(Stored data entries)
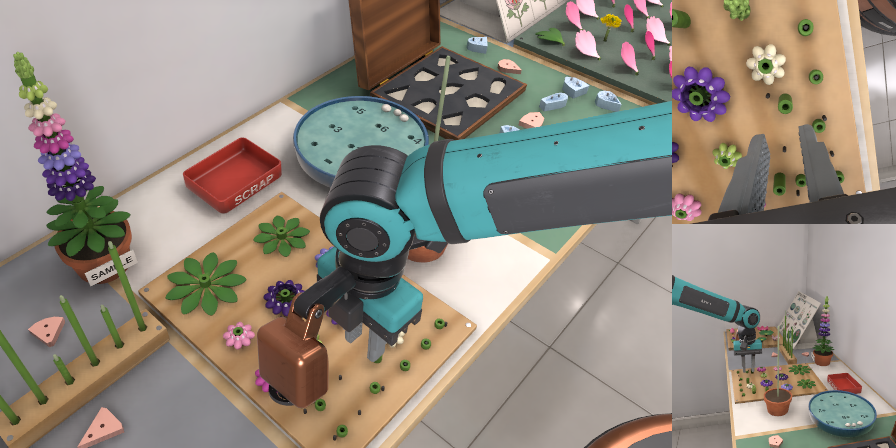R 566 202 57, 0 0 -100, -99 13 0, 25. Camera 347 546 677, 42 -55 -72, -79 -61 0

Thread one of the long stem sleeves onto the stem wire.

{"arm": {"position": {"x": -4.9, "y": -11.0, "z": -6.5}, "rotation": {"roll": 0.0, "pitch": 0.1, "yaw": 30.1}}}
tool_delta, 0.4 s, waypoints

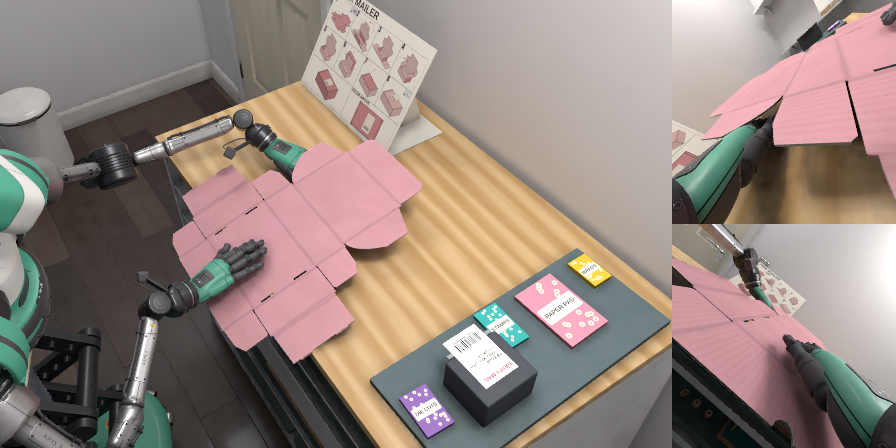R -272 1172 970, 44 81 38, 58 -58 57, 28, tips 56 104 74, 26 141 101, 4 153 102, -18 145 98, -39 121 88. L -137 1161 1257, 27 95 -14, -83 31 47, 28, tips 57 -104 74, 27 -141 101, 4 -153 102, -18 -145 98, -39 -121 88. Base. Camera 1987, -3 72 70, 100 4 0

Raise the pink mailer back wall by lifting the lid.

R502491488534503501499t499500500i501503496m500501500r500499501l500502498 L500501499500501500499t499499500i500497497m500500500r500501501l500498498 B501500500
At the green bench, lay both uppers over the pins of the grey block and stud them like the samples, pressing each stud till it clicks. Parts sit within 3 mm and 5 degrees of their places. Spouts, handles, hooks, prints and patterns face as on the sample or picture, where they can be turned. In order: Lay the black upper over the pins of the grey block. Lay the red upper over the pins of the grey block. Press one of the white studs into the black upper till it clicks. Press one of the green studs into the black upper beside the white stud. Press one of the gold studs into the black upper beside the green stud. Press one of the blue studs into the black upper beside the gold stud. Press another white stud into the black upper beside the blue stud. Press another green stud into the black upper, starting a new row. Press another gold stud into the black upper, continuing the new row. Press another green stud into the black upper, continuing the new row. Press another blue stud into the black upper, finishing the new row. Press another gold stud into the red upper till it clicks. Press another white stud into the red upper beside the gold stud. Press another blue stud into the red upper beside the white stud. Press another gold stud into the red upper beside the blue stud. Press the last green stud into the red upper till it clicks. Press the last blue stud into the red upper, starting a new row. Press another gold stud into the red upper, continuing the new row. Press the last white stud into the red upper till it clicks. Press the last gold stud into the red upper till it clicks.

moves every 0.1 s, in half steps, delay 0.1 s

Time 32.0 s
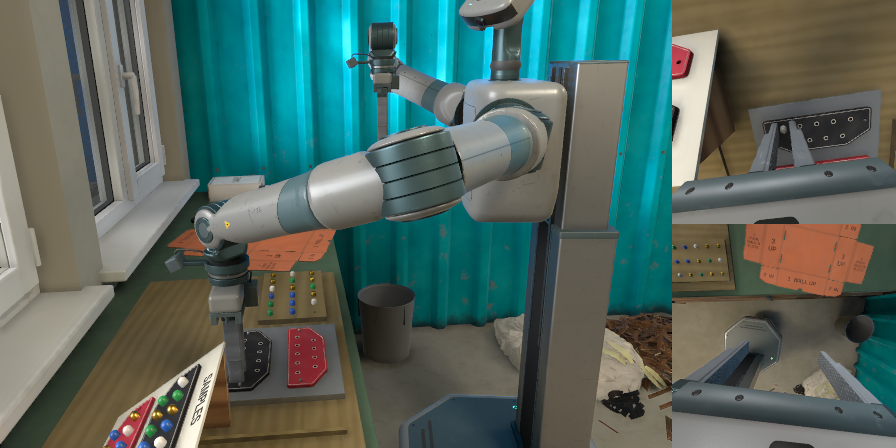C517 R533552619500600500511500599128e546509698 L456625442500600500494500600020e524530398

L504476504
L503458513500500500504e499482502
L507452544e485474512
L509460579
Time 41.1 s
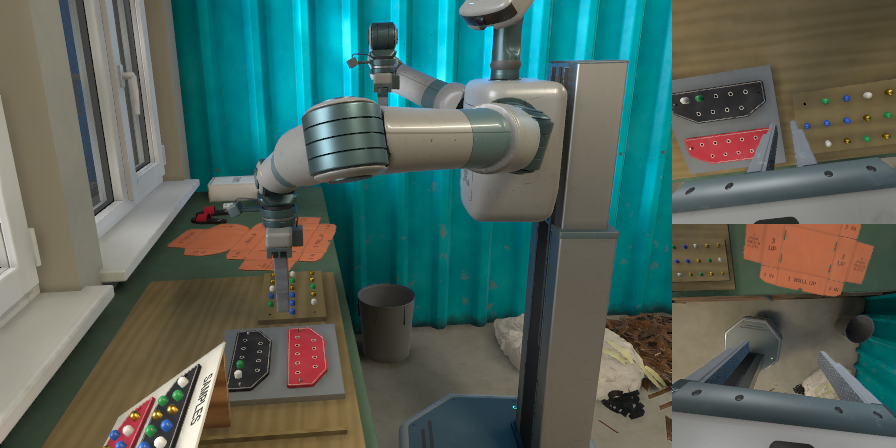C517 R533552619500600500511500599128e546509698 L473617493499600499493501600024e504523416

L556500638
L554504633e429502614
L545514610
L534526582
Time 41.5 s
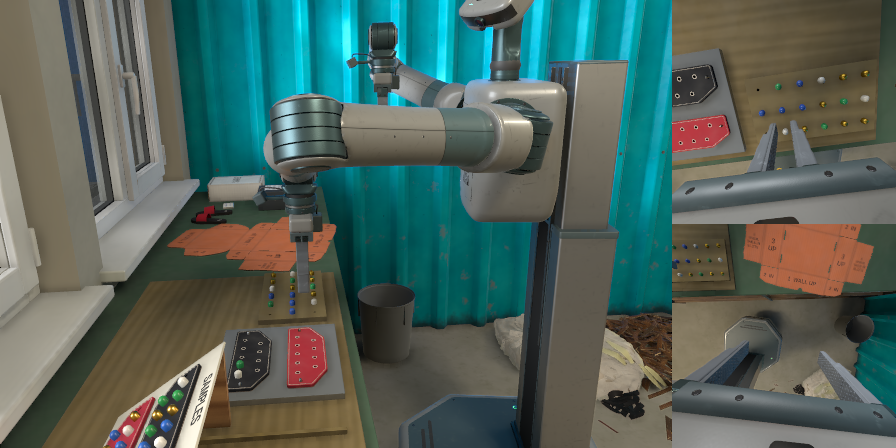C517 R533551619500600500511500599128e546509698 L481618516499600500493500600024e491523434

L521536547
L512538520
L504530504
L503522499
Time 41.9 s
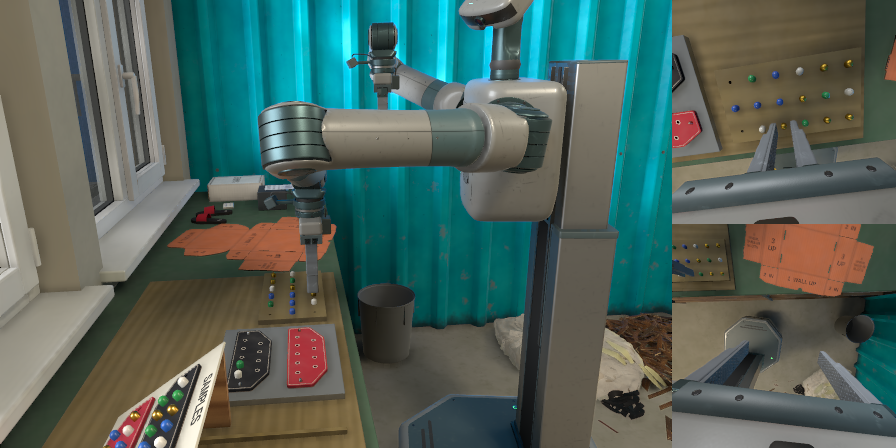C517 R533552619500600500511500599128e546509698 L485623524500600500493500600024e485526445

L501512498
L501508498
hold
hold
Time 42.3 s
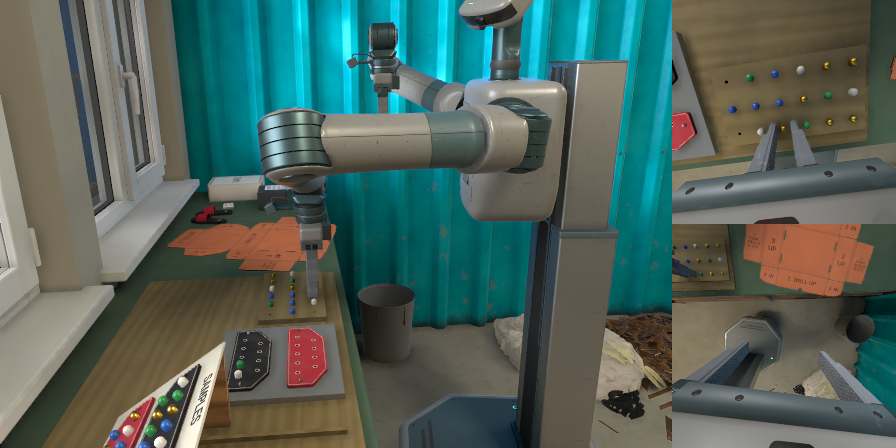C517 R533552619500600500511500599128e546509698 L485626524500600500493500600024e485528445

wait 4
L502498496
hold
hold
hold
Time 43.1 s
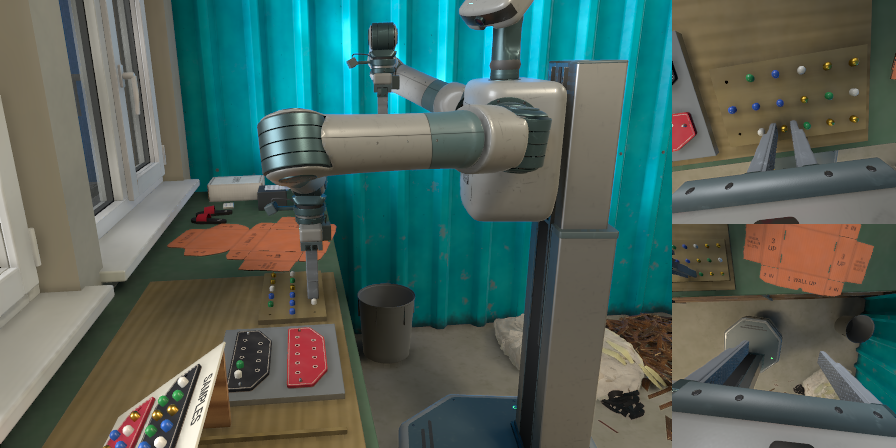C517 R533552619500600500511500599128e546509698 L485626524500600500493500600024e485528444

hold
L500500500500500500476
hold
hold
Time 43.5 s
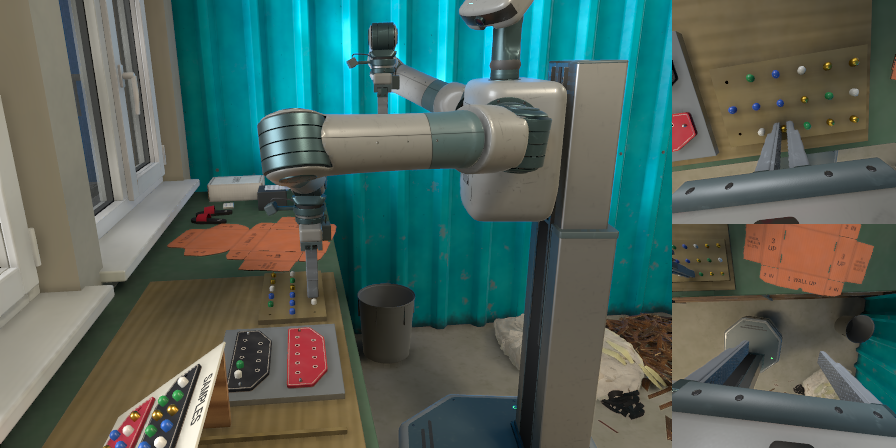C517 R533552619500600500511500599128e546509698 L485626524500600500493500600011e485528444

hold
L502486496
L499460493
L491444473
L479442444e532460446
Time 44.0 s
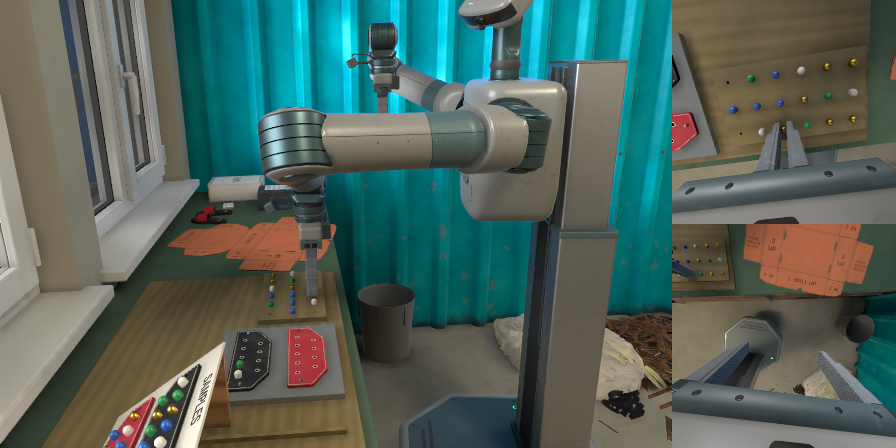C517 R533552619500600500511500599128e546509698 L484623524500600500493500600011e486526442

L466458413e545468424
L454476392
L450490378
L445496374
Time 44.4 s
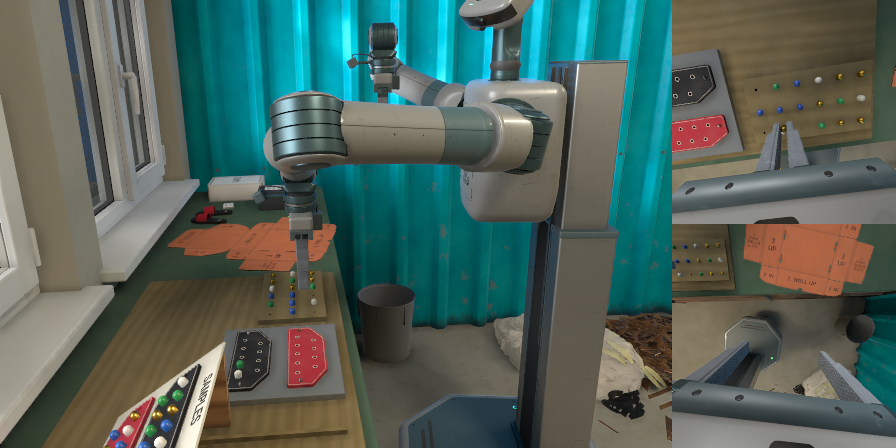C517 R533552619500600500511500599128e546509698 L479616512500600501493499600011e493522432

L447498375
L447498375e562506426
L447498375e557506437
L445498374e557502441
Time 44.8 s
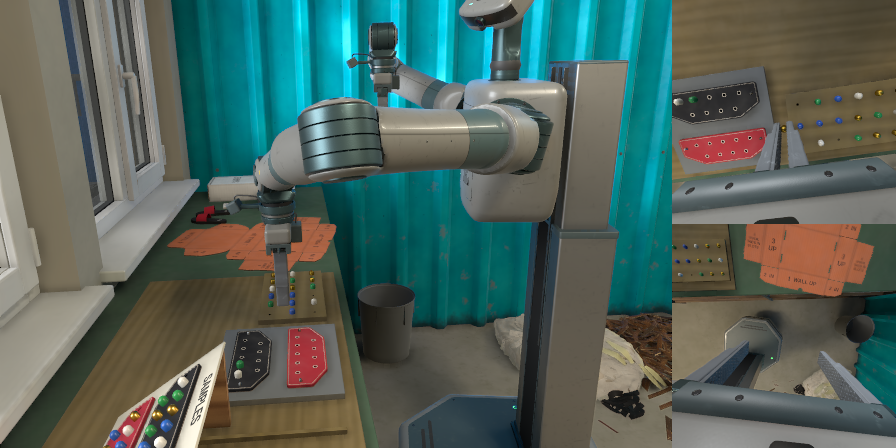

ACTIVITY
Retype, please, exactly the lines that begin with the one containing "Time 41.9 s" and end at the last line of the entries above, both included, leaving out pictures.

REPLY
Time 41.9 s
C517 R533552619500600500511500599128e546509698 L485623524500600500493500600024e485526445

L501512498
L501508498
hold
hold
Time 42.3 s
C517 R533552619500600500511500599128e546509698 L485626524500600500493500600024e485528445

wait 4
L502498496
hold
hold
hold
Time 43.1 s
C517 R533552619500600500511500599128e546509698 L485626524500600500493500600024e485528444

hold
L500500500500500500476
hold
hold
Time 43.5 s
C517 R533552619500600500511500599128e546509698 L485626524500600500493500600011e485528444

hold
L502486496
L499460493
L491444473
L479442444e532460446
Time 44.0 s
C517 R533552619500600500511500599128e546509698 L484623524500600500493500600011e486526442

L466458413e545468424
L454476392
L450490378
L445496374
Time 44.4 s
C517 R533552619500600500511500599128e546509698 L479616512500600501493499600011e493522432

L447498375
L447498375e562506426
L447498375e557506437
L445498374e557502441
Time 44.8 s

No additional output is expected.